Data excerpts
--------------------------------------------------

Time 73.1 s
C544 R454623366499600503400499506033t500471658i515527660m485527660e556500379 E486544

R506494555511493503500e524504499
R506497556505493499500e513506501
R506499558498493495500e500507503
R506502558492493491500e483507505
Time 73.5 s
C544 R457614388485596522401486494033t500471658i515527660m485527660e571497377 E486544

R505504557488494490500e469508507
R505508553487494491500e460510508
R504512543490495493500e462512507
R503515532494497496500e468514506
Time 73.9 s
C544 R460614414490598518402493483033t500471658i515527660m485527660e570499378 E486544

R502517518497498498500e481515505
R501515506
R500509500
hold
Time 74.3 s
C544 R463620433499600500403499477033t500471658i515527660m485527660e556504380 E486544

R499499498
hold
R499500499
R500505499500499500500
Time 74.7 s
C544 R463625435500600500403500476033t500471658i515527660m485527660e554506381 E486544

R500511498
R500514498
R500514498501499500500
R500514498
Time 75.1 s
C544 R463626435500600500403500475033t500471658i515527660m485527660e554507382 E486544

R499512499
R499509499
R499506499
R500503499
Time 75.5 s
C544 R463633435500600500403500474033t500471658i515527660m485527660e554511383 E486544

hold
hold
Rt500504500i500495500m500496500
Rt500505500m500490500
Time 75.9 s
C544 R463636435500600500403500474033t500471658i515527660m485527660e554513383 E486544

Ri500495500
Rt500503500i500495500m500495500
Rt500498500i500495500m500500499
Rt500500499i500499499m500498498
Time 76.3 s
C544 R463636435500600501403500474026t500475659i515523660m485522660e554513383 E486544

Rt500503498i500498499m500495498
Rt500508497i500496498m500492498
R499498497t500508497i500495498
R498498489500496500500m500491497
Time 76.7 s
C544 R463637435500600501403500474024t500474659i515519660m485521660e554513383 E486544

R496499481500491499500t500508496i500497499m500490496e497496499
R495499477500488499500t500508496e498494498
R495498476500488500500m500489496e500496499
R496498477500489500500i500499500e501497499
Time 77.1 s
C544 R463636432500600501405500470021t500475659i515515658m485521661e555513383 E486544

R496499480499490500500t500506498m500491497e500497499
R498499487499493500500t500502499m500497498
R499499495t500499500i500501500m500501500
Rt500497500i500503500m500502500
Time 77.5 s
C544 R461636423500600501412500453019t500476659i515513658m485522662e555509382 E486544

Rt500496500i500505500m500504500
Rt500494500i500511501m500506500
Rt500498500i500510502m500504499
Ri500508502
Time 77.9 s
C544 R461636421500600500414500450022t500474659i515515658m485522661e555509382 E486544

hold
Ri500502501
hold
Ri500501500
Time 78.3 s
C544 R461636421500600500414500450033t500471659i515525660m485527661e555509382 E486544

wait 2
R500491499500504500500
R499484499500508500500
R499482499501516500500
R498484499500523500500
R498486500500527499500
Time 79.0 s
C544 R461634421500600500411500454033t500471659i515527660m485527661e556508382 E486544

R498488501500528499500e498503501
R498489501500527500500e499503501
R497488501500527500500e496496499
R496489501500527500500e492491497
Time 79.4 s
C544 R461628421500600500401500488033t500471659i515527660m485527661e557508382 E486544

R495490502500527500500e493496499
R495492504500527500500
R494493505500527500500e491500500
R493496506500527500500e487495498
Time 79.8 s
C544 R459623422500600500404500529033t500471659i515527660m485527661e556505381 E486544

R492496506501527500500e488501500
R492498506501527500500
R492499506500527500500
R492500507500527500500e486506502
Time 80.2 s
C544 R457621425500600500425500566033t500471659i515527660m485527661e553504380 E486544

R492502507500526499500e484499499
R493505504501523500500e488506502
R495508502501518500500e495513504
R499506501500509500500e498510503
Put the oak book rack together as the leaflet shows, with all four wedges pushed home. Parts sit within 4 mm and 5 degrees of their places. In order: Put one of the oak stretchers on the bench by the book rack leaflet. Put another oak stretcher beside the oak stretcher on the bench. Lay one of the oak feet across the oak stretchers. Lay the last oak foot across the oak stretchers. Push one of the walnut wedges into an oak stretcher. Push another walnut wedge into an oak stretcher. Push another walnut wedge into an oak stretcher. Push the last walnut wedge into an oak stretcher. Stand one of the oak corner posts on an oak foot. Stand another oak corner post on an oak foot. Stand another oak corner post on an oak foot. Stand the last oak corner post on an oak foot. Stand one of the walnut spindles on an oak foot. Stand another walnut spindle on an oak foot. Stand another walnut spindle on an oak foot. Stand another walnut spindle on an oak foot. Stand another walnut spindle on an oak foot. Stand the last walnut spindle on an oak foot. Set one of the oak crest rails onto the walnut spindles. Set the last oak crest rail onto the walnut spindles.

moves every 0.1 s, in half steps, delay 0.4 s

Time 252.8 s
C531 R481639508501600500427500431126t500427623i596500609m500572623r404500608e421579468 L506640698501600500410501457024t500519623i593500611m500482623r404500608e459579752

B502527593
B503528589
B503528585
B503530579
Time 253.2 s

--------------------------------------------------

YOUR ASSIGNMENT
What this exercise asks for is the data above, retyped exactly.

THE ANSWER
Time 73.1 s
C544 R454623366499600503400499506033t500471658i515527660m485527660e556500379 E486544

R506494555511493503500e524504499
R506497556505493499500e513506501
R506499558498493495500e500507503
R506502558492493491500e483507505
Time 73.5 s
C544 R457614388485596522401486494033t500471658i515527660m485527660e571497377 E486544

R505504557488494490500e469508507
R505508553487494491500e460510508
R504512543490495493500e462512507
R503515532494497496500e468514506
Time 73.9 s
C544 R460614414490598518402493483033t500471658i515527660m485527660e570499378 E486544

R502517518497498498500e481515505
R501515506
R500509500
hold
Time 74.3 s
C544 R463620433499600500403499477033t500471658i515527660m485527660e556504380 E486544

R499499498
hold
R499500499
R500505499500499500500
Time 74.7 s
C544 R463625435500600500403500476033t500471658i515527660m485527660e554506381 E486544

R500511498
R500514498
R500514498501499500500
R500514498
Time 75.1 s
C544 R463626435500600500403500475033t500471658i515527660m485527660e554507382 E486544

R499512499
R499509499
R499506499
R500503499
Time 75.5 s
C544 R463633435500600500403500474033t500471658i515527660m485527660e554511383 E486544

hold
hold
Rt500504500i500495500m500496500
Rt500505500m500490500
Time 75.9 s
C544 R463636435500600500403500474033t500471658i515527660m485527660e554513383 E486544

Ri500495500
Rt500503500i500495500m500495500
Rt500498500i500495500m500500499
Rt500500499i500499499m500498498
Time 76.3 s
C544 R463636435500600501403500474026t500475659i515523660m485522660e554513383 E486544

Rt500503498i500498499m500495498
Rt500508497i500496498m500492498
R499498497t500508497i500495498
R498498489500496500500m500491497
Time 76.7 s
C544 R463637435500600501403500474024t500474659i515519660m485521660e554513383 E486544

R496499481500491499500t500508496i500497499m500490496e497496499
R495499477500488499500t500508496e498494498
R495498476500488500500m500489496e500496499
R496498477500489500500i500499500e501497499
Time 77.1 s
C544 R463636432500600501405500470021t500475659i515515658m485521661e555513383 E486544

R496499480499490500500t500506498m500491497e500497499
R498499487499493500500t500502499m500497498
R499499495t500499500i500501500m500501500
Rt500497500i500503500m500502500
Time 77.5 s
C544 R461636423500600501412500453019t500476659i515513658m485522662e555509382 E486544

Rt500496500i500505500m500504500
Rt500494500i500511501m500506500
Rt500498500i500510502m500504499
Ri500508502
Time 77.9 s
C544 R461636421500600500414500450022t500474659i515515658m485522661e555509382 E486544

hold
Ri500502501
hold
Ri500501500
Time 78.3 s
C544 R461636421500600500414500450033t500471659i515525660m485527661e555509382 E486544

wait 2
R500491499500504500500
R499484499500508500500
R499482499501516500500
R498484499500523500500
R498486500500527499500
Time 79.0 s
C544 R461634421500600500411500454033t500471659i515527660m485527661e556508382 E486544

R498488501500528499500e498503501
R498489501500527500500e499503501
R497488501500527500500e496496499
R496489501500527500500e492491497
Time 79.4 s
C544 R461628421500600500401500488033t500471659i515527660m485527661e557508382 E486544

R495490502500527500500e493496499
R495492504500527500500
R494493505500527500500e491500500
R493496506500527500500e487495498
Time 79.8 s
C544 R459623422500600500404500529033t500471659i515527660m485527661e556505381 E486544

R492496506501527500500e488501500
R492498506501527500500
R492499506500527500500
R492500507500527500500e486506502
Time 80.2 s
C544 R457621425500600500425500566033t500471659i515527660m485527661e553504380 E486544

R492502507500526499500e484499499
R493505504501523500500e488506502
R495508502501518500500e495513504
R499506501500509500500e498510503
Put the oak book rack together as the leaflet shows, with all four wedges pushed home. Parts sit within 4 mm and 5 degrees of their places. In order: Put one of the oak stretchers on the bench by the book rack leaflet. Put another oak stretcher beside the oak stretcher on the bench. Lay one of the oak feet across the oak stretchers. Lay the last oak foot across the oak stretchers. Push one of the walnut wedges into an oak stretcher. Push another walnut wedge into an oak stretcher. Push another walnut wedge into an oak stretcher. Push the last walnut wedge into an oak stretcher. Stand one of the oak corner posts on an oak foot. Stand another oak corner post on an oak foot. Stand another oak corner post on an oak foot. Stand the last oak corner post on an oak foot. Stand one of the walnut spindles on an oak foot. Stand another walnut spindle on an oak foot. Stand another walnut spindle on an oak foot. Stand another walnut spindle on an oak foot. Stand another walnut spindle on an oak foot. Stand the last walnut spindle on an oak foot. Set one of the oak crest rails onto the walnut spindles. Set the last oak crest rail onto the walnut spindles.

moves every 0.1 s, in half steps, delay 0.4 s

Time 252.8 s
C531 R481639508501600500427500431126t500427623i596500609m500572623r404500608e421579468 L506640698501600500410501457024t500519623i593500611m500482623r404500608e459579752

B502527593
B503528589
B503528585
B503530579
Time 253.2 s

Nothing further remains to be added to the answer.